Robinson, Robinson & Cole, of Hartford, for the defendants.

Palmer, J.

This is an action in the nature of mandamus to require the defendants to permit the plaintiffs to inspect the stock register and transfer books of the defendant corporation in order to obtain the names and addresses of its stockholders, with the number of shares held by each. The case was submitted to the court on a stipulation of facts, with a number of exhibits annexed thereto.

*132The facts disclosed by the stipulation and attached exhibits may be summarized as follows: The defendant The Terry Steam Turbine Company, hereafter referred to as the company, is a Connecticut corporation located in Hartford. It is in the business of manufacturing steam turbines and other heavy machinery. It has about 245 employees, many of whom are skilled. It has in excess of 1700 stockholders. At the time of a meeting on June 8, 1964, the total number of issued and outstanding shares was 237,999, of which 203,695 filed proxies. Approximately thirty stockholders were present in person at that meeting. On June 2, 1964, the date of the commencement of this action, the company’s stock was quoted over the counter at $30% bid and $33% asked. All the registered owners of the stock have the same rights, powers, privileges and obligations.

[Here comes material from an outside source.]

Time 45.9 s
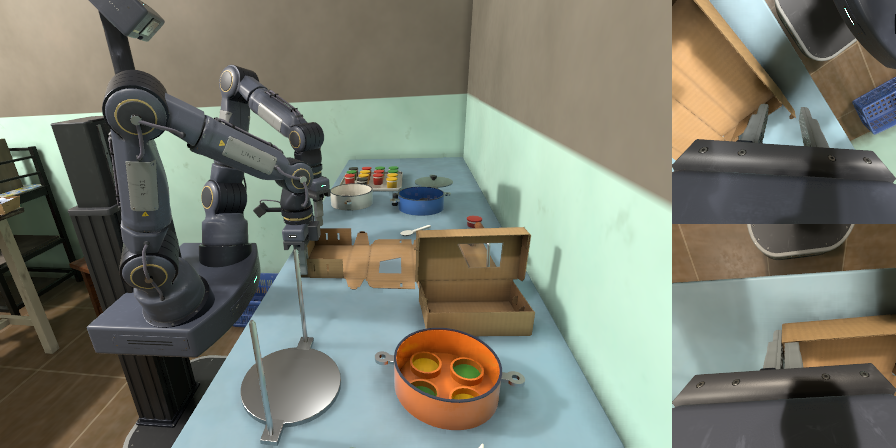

Some shares of stock are held in the names of Hartford stock brokerage firms, which are entitled to all the rights, powers, privileges and obligations of stockholders. Each of the three plaintiffs for at least the past eight years and continuing to the present time has been and is an employee of the company. On or about June 7, 1953, each of them purchased, through a stockbroker, one share of the company’s stock, and each has continued to be a registered owner of said share to the date of the stipulation of facts. The purchase price for each of said shares was advanced to the plaintiffs by Local 289, A.F.L.-C.I.O., and the plaintiffs have endorsed each check received as a dividend on said stock to Local 289. Local 289 is the owner of three shares of stock in its own name.

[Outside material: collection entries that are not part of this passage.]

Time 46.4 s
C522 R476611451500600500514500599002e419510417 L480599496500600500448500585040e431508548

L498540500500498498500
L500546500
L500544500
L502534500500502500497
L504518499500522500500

On May 12, 1964, the company sent to each of the plaintiffs notice of a stockholders’ meeting to be held on June 8,1964, together with a form of proxy. On May 6, 1964, the plaintiffs sent identical letters to the defendant Robert Neeld, secretary of the com*133pany, which requested permission to inspect the list of stockholders of the company, pursuant to § 33-333 of the General Statutes. Each letter said: “My purpose for such inspection is to obtain the names and addresses of the shareholders in order to apprise them prior to the annual meeting of shareholders of certain facts relating to labor relations of the company which may result in the stockholders at the annual meeting recommending to management corrective action. I make this request in furtherance of my interest as a shareholder and in the interest of the corporation and not for speculative or trading purposes or for any purpose inimicable to the interest of the corporation or any of its shareholders.” The request to inspect the stockholder list was reiterated by letter of plaintiffs’ counsel dated May 13, 1964. On May 29, 1964, the plaintiffs’ attorney sent to the defendants’ attorney a letter stating the situation the plaintiffs wished to bring to the attention of their fellow stockholders, to the effect that the agreement between the company and the union of its employees contains neither a provision for arbitration of grievances nor a no-strike clause. This letter said that the employees have become dissatisfied with the company’s handling of grievances and since they have no recourse to arbitration their only recourse is a strike. In January, 1964, the employees walked off the job for half a day, and a strike was averted by a narrow margin. This letter further said the stockholders should be desirous of remedying the situation because of a crippling five-month strike in 1962 which substantially reduced the earnings of the company.

In addition to the claims set forth in said letter of May 29, 1964, the plaintiffs claim, among other matters relating to labor relations, that they intend to bring to the attention of the stockholders the *134following: (a) The large turnover of employees; (b) the cumbersome and costly incentive pay plan; and (c) the inefficient methods of production, resulting in poor quality and in delays. Letters proposed to be sent to the stockholders of the company will be mailed at the expense of Local 289. The defendants deny that these conditions exist and further claim that even if they do exist they are not abnormal to this type of industry. The defendants also claim that many of the employees have been with the company many years, that the company has provided unusually stable employment for this type of industry and that there have been no layoffs for lack of work in the past fourteen years.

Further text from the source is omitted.